I couldn’t disagree with that.
‘So, until I turned up today, what do you think had happened to him?’ Susie asked.
I thought back through the stories I’d read, the debunked sightings, the endless speculation. ‘The smart money says that he is living in some exotic country, protected by powerful friends, but people always prefer the exciting versions. That’s why we get rumours about shadowy men on grassy knolls, or secret agents killing princesses in Parisian road tunnels. He hit his pregnant wife and buried her in the garden, alive. He was a criminal lawyer, and so he knew what he faced if he was caught. He emptied his bank account and he ran.’
‘But what if I’m telling the truth, that he didn’t kill Nancy?’

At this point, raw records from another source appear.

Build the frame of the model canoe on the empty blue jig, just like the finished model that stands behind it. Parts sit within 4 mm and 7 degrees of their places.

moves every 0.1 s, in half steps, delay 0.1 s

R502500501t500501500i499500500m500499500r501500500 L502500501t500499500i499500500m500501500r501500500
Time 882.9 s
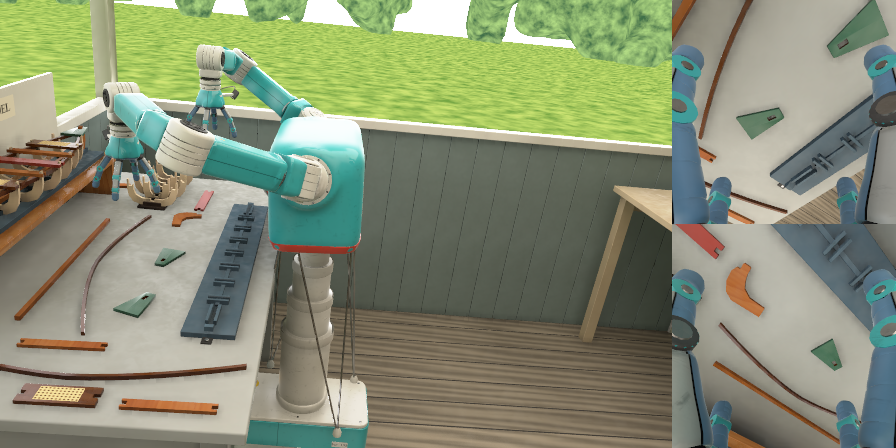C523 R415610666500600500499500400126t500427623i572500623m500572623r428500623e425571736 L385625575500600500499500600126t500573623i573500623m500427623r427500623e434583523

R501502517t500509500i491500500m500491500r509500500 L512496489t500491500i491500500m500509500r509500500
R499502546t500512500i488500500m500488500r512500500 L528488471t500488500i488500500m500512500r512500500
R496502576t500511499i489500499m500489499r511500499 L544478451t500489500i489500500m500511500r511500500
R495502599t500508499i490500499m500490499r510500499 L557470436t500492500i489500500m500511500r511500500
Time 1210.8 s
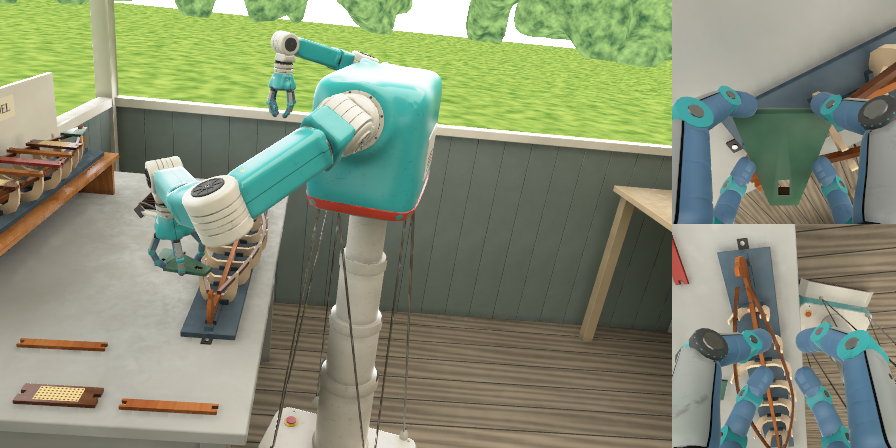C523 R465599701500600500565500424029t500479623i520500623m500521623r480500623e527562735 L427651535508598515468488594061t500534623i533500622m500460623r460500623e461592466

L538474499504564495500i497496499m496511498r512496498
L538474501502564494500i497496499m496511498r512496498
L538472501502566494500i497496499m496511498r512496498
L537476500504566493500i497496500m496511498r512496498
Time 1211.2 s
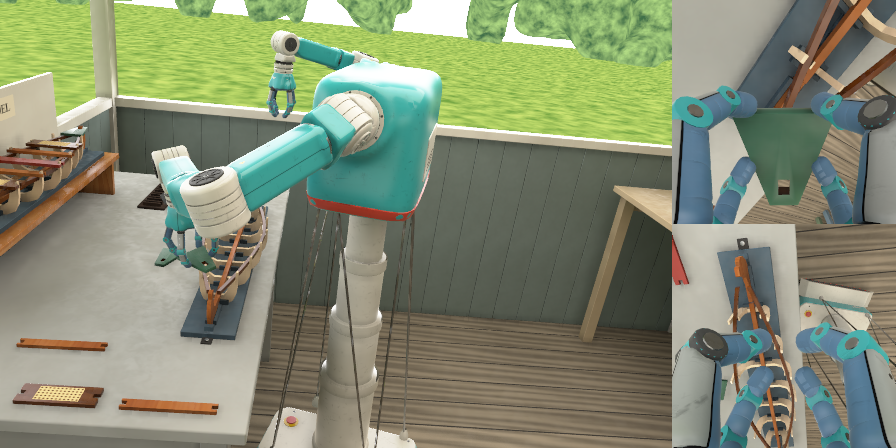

I leant forward. ‘To be honest with you, it doesn’t make a damn jot of difference.’ When she looked surprised, I added, ‘Whatever Claude says, an editor will shape it into ifs and maybes, just to protect the paper, because that’s the editor’s job. Mine will simply be to write the story.’
‘So you will write the story?’ she asked, her eyes brightening for a moment.
I felt the smile creep onto my face, couldn’t stop it. ‘Provided that your story with Claude Gilbert comes out too,’ I said. ‘Full disclosure. Everything about your relationship.’
‘But I thought it would all be about Claude,’ she said, suddenly wary. ‘Everyone will hate me. I was sleeping with a murdered woman’s husband.’
‘Full story or no story,’ I replied. ‘You’ve told me that Claude Gilbert wants to come out of hiding. But what if he chokes and disappears, or if it turns out that I’m being conned, that this person isn’t Claude Gilbert? You’re my back-up story, and I’m not going into this without one.’
Susie put her bag back onto her knees and gripped the handles as she thought about it, then she slowly nodded her agreement.
‘Good,’ I said. ‘We’ll talk in more detail now.’
‘And then what?’
‘By the sound of it, we do whatever Claude wants us to do.’
Susie was about to say something when she looked towards the stairs. As I looked around, I saw that Laura had come into the room. Bobby stood behind her, uncertain.
Susie gave Laura a nervous smile. ‘Hello,’ she said. ‘I’m sorry for coming so early.’
Laura smiled back. ‘It’s okay. Are you here with a story?’
Susie leant forward and was about to say something when she caught my small shake of the head, a warning not to say anything. She looked troubled for a moment, but then she sat back and remained silent.